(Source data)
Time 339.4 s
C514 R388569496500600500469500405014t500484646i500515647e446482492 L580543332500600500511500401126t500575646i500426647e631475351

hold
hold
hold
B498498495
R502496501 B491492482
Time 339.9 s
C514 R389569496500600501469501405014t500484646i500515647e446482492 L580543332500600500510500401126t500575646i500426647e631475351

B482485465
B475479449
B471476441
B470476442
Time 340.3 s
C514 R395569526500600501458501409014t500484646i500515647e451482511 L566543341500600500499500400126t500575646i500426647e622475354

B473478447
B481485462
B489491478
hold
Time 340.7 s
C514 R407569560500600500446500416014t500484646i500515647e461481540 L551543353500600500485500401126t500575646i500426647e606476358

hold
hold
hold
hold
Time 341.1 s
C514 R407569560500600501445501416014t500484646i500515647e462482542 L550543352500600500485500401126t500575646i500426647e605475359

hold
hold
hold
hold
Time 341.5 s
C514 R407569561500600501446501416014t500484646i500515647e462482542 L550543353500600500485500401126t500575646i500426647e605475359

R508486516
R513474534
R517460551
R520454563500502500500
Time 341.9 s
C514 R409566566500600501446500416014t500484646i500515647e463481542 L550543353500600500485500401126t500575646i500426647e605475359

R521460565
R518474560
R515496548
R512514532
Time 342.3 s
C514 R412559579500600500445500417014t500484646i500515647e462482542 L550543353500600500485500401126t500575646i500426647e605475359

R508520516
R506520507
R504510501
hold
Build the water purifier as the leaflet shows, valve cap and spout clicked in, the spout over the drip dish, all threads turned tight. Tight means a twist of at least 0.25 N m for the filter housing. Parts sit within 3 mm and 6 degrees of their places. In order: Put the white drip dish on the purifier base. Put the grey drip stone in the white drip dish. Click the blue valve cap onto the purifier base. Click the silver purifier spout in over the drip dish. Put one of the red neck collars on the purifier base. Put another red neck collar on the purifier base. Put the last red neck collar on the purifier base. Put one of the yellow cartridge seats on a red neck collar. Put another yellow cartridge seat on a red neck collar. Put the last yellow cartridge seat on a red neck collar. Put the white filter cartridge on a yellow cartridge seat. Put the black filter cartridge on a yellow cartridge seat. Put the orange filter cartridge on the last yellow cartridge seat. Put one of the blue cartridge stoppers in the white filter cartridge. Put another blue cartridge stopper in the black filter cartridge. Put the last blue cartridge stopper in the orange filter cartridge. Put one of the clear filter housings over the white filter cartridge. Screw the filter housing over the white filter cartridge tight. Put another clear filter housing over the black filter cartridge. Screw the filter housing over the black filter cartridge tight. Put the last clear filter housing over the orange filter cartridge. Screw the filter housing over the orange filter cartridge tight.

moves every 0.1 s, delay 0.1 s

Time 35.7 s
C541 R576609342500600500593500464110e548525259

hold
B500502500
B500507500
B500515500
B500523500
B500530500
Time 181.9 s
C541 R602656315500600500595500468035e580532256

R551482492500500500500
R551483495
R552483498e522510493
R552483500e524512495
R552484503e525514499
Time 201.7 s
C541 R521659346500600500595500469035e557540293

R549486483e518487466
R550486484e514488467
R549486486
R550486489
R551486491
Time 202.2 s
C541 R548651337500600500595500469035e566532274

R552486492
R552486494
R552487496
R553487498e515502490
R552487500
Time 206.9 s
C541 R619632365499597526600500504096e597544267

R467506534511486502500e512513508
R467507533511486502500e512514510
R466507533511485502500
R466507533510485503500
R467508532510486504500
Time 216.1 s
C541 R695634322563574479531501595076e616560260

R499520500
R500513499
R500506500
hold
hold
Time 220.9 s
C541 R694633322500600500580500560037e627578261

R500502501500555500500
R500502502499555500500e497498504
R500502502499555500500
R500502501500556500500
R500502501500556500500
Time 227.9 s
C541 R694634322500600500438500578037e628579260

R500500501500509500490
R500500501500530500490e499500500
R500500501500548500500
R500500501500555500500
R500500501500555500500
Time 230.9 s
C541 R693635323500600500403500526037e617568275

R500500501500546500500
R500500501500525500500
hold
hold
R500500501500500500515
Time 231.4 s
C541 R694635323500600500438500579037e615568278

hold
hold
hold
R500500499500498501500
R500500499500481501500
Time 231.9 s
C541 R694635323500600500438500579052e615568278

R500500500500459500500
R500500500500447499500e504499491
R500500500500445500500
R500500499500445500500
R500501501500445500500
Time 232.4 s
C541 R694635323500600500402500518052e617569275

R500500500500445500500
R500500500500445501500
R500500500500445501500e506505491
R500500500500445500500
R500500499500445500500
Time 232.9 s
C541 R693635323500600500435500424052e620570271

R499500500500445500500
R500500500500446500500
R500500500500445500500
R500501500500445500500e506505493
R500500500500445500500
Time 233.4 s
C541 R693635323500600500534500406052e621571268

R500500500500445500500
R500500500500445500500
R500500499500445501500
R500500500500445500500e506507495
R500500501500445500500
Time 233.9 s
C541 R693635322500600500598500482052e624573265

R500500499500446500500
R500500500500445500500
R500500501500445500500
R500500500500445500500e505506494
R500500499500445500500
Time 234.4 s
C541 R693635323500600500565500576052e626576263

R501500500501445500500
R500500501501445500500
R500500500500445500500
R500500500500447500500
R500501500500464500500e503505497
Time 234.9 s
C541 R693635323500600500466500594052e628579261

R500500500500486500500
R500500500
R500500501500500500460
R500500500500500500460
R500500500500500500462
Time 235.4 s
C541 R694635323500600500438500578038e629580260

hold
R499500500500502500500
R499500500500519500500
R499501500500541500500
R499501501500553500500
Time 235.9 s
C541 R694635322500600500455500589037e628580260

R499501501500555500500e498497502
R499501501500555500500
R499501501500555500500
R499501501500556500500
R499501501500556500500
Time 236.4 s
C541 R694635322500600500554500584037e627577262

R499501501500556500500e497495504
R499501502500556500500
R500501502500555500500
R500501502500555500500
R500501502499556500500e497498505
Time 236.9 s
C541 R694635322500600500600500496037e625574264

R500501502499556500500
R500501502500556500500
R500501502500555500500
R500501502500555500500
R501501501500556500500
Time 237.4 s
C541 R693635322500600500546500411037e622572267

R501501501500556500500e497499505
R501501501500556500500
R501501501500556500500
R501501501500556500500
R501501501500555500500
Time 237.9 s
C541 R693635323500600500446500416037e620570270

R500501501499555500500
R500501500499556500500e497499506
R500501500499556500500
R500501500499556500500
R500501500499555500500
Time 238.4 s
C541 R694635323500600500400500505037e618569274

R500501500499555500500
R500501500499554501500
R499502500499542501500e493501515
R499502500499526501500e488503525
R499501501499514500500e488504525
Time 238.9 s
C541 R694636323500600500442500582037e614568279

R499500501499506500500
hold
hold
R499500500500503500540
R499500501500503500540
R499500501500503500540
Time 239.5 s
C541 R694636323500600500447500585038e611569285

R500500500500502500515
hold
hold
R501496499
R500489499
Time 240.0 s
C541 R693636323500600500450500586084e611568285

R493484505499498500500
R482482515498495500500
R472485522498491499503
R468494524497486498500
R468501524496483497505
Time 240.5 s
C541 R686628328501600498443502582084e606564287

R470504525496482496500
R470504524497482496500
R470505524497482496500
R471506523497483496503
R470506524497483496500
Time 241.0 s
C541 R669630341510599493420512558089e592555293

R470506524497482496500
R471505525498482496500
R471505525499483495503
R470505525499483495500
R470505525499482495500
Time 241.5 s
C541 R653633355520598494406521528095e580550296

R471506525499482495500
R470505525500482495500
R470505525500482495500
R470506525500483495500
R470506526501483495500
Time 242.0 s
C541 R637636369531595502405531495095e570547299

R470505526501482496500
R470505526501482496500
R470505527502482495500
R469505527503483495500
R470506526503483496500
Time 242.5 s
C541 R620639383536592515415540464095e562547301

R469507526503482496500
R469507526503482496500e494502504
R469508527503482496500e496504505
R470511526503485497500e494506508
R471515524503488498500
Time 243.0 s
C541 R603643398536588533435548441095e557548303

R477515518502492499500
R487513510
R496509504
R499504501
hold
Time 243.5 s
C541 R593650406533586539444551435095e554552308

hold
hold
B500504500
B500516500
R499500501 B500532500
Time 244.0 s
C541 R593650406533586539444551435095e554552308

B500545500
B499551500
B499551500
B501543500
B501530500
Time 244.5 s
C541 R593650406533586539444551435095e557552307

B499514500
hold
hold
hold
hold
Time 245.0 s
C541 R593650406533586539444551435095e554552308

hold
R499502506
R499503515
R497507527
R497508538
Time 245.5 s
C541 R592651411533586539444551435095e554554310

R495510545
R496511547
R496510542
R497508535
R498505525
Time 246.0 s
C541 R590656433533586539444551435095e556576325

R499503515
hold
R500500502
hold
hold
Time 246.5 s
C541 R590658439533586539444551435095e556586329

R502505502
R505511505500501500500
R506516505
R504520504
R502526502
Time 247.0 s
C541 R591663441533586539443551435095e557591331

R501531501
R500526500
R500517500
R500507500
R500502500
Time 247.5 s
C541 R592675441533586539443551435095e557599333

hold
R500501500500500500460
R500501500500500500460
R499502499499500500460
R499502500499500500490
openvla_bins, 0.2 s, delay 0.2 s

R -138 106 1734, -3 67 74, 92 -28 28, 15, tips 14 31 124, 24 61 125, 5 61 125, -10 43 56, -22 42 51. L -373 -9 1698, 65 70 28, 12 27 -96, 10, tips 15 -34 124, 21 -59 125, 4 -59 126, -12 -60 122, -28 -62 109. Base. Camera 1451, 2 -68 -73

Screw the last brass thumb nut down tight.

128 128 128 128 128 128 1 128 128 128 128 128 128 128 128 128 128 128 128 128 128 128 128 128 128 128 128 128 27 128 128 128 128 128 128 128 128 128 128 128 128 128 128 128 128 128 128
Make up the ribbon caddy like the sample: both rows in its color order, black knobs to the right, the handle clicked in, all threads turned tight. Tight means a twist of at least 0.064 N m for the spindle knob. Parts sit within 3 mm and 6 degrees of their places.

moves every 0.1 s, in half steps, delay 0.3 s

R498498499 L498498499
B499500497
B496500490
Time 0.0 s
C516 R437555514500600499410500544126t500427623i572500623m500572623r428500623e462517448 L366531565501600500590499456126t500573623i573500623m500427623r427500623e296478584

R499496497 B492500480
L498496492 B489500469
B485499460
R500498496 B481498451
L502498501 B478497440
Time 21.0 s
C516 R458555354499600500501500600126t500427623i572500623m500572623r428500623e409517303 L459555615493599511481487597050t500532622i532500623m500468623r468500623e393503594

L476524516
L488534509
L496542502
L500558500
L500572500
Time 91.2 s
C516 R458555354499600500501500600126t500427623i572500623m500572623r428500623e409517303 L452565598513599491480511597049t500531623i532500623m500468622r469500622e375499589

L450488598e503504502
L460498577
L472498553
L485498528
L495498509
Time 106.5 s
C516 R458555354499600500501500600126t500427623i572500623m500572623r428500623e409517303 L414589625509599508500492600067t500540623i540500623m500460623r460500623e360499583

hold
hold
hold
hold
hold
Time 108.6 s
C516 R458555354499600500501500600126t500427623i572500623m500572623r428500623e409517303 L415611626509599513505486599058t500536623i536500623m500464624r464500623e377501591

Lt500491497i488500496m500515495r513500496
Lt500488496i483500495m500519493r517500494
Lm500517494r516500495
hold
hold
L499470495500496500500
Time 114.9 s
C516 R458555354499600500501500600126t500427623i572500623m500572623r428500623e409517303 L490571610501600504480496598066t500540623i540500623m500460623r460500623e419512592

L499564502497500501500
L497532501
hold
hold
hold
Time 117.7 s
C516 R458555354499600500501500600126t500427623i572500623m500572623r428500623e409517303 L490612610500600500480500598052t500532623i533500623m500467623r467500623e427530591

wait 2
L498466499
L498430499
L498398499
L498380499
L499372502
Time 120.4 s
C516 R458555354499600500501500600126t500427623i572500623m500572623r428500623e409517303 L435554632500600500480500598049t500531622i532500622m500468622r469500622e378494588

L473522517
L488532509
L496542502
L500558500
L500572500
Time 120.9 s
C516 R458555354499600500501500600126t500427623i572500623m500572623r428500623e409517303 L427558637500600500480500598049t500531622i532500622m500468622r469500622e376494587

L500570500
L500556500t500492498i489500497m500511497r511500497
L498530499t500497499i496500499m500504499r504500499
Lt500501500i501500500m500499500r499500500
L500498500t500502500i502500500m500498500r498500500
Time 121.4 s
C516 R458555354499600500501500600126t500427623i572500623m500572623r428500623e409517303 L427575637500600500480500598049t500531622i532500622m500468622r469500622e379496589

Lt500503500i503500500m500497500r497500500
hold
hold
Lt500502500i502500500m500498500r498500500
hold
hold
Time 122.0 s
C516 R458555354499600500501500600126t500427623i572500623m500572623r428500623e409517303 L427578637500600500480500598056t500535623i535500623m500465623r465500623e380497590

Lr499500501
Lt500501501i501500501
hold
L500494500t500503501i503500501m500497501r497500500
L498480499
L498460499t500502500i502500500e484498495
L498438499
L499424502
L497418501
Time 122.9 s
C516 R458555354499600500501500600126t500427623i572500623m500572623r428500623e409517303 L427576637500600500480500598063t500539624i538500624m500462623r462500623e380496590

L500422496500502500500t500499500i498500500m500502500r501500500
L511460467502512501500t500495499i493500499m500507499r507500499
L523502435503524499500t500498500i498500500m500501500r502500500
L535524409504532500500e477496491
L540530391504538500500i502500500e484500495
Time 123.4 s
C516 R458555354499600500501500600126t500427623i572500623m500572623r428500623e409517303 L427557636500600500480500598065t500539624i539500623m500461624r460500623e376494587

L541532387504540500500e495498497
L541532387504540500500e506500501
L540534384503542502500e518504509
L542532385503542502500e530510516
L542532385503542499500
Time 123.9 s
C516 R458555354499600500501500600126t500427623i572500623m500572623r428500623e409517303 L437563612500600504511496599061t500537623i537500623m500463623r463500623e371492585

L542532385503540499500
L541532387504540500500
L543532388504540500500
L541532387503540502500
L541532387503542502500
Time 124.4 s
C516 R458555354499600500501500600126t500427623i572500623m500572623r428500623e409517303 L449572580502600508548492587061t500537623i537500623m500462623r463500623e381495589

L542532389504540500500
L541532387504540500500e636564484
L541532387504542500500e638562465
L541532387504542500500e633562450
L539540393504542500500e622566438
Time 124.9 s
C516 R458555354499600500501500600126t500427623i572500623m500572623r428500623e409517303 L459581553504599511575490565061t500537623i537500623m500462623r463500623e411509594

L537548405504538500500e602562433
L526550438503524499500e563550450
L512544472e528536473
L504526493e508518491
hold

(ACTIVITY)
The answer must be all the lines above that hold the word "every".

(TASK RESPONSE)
moves every 0.1 s, delay 0.1 s
moves every 0.1 s, in half steps, delay 0.3 s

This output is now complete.